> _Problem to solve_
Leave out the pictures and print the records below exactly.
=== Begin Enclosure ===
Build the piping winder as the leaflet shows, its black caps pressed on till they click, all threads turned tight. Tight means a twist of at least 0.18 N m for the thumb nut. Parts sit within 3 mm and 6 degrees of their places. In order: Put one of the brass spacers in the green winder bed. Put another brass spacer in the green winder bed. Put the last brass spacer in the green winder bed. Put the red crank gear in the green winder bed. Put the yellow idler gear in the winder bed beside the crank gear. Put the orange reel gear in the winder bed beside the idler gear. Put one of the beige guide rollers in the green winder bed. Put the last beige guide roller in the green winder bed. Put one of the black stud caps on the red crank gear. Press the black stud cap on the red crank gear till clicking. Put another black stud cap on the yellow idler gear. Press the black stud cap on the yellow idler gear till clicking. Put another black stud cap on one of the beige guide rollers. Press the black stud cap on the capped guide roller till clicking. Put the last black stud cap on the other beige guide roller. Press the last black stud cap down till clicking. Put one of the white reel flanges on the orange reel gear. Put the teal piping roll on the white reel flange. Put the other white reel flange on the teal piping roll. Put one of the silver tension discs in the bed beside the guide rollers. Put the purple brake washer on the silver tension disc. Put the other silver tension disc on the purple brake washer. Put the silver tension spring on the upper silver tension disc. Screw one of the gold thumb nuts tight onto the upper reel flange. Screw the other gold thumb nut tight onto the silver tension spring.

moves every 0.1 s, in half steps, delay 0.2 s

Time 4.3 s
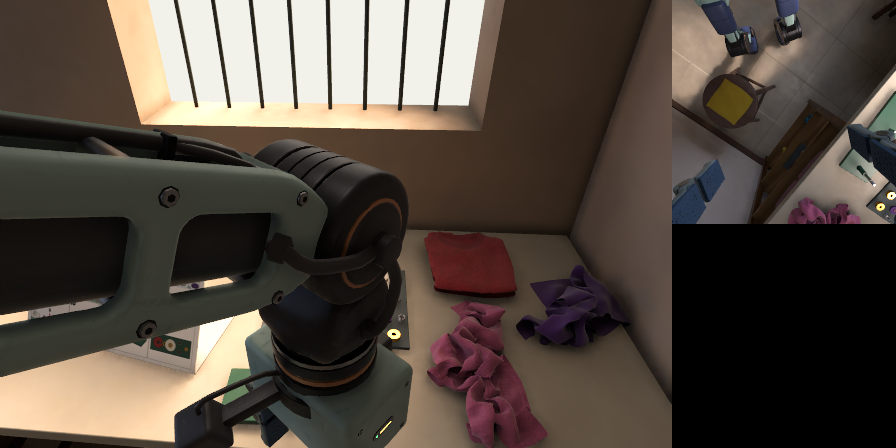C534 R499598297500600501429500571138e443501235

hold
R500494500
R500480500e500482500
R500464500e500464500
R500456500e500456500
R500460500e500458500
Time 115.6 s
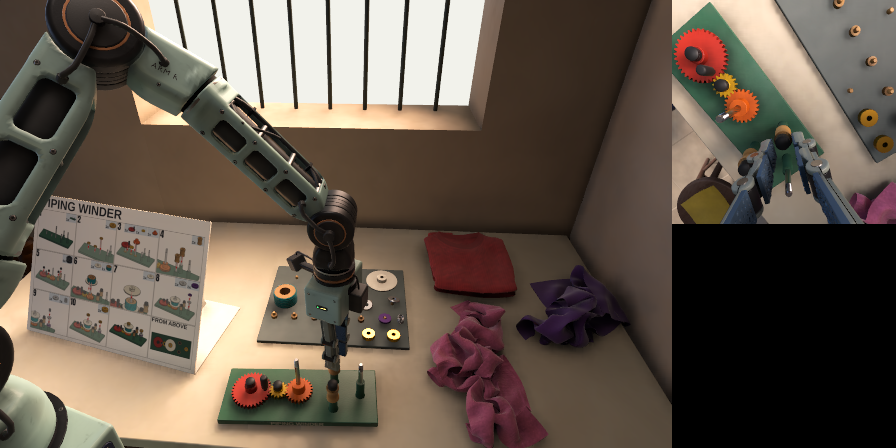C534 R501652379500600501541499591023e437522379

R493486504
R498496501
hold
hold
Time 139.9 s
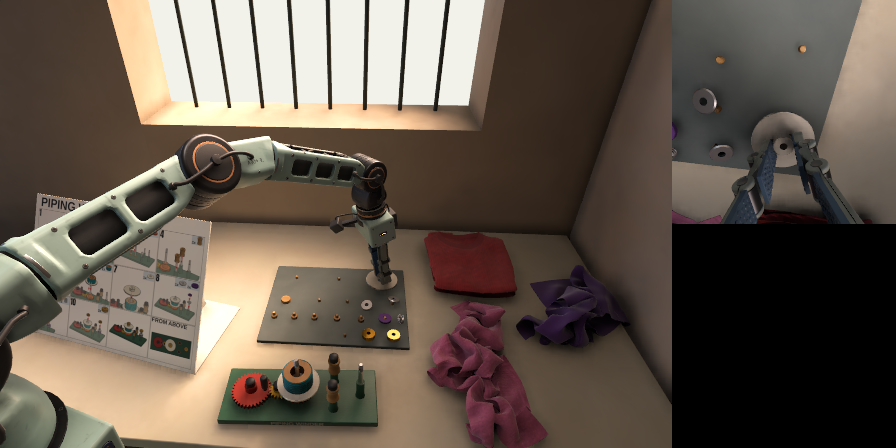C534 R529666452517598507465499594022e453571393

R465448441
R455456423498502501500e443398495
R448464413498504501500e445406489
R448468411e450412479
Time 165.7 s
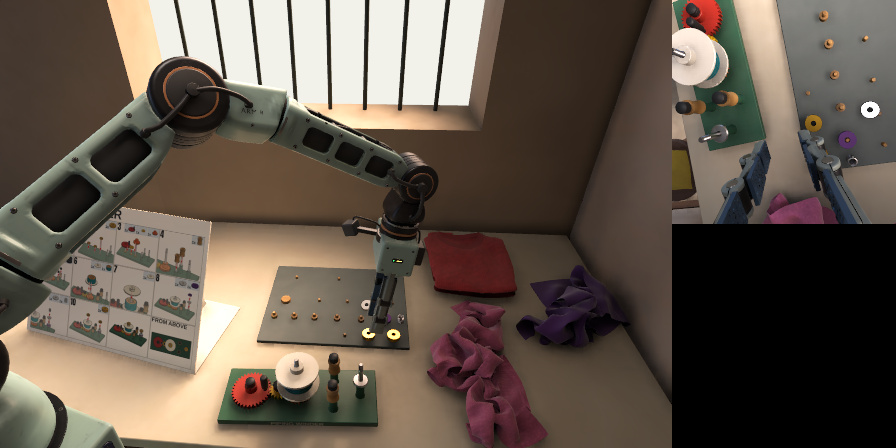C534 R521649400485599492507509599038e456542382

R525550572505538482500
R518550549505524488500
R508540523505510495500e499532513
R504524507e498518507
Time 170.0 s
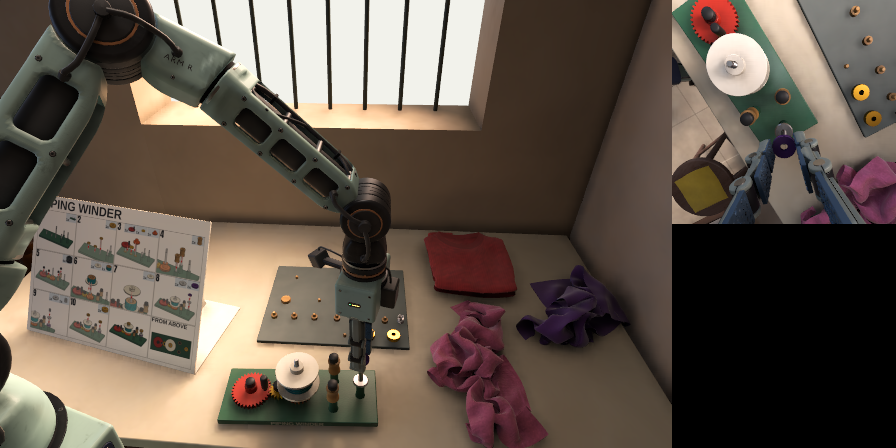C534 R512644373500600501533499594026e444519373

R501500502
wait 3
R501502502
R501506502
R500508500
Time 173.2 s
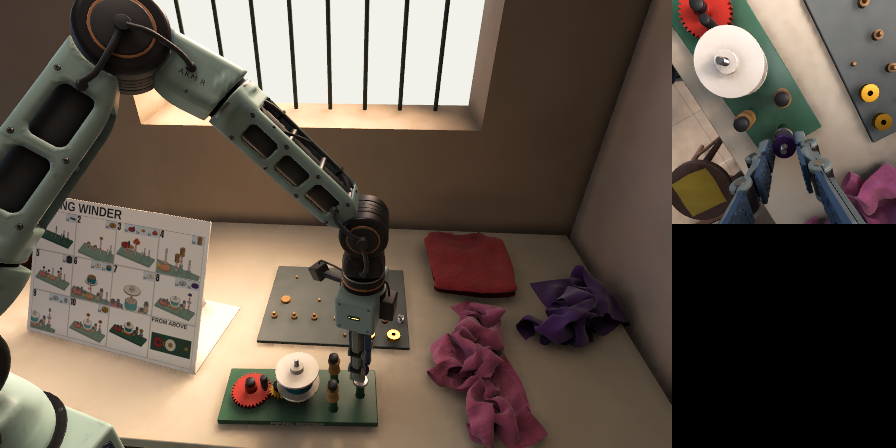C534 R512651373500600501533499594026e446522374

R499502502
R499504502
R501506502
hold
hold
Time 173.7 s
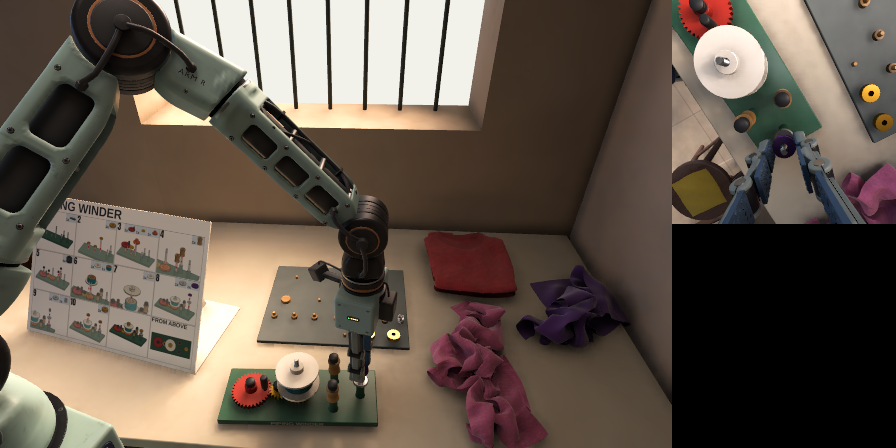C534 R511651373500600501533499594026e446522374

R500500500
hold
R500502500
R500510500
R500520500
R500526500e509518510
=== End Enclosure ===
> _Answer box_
Build the piping winder as the leaflet shows, its black caps pressed on till they click, all threads turned tight. Tight means a twist of at least 0.18 N m for the thumb nut. Parts sit within 3 mm and 6 degrees of their places. In order: Put one of the brass spacers in the green winder bed. Put another brass spacer in the green winder bed. Put the last brass spacer in the green winder bed. Put the red crank gear in the green winder bed. Put the yellow idler gear in the winder bed beside the crank gear. Put the orange reel gear in the winder bed beside the idler gear. Put one of the beige guide rollers in the green winder bed. Put the last beige guide roller in the green winder bed. Put one of the black stud caps on the red crank gear. Press the black stud cap on the red crank gear till clicking. Put another black stud cap on the yellow idler gear. Press the black stud cap on the yellow idler gear till clicking. Put another black stud cap on one of the beige guide rollers. Press the black stud cap on the capped guide roller till clicking. Put the last black stud cap on the other beige guide roller. Press the last black stud cap down till clicking. Put one of the white reel flanges on the orange reel gear. Put the teal piping roll on the white reel flange. Put the other white reel flange on the teal piping roll. Put one of the silver tension discs in the bed beside the guide rollers. Put the purple brake washer on the silver tension disc. Put the other silver tension disc on the purple brake washer. Put the silver tension spring on the upper silver tension disc. Screw one of the gold thumb nuts tight onto the upper reel flange. Screw the other gold thumb nut tight onto the silver tension spring.

moves every 0.1 s, in half steps, delay 0.2 s

Time 4.3 s
C534 R499598297500600501429500571138e443501235

hold
R500494500
R500480500e500482500
R500464500e500464500
R500456500e500456500
R500460500e500458500
Time 115.6 s
C534 R501652379500600501541499591023e437522379

R493486504
R498496501
hold
hold
Time 139.9 s
C534 R529666452517598507465499594022e453571393

R465448441
R455456423498502501500e443398495
R448464413498504501500e445406489
R448468411e450412479
Time 165.7 s
C534 R521649400485599492507509599038e456542382

R525550572505538482500
R518550549505524488500
R508540523505510495500e499532513
R504524507e498518507
Time 170.0 s
C534 R512644373500600501533499594026e444519373

R501500502
wait 3
R501502502
R501506502
R500508500
Time 173.2 s
C534 R512651373500600501533499594026e446522374

R499502502
R499504502
R501506502
hold
hold
Time 173.7 s
C534 R511651373500600501533499594026e446522374

R500500500
hold
R500502500
R500510500
R500520500
R500526500e509518510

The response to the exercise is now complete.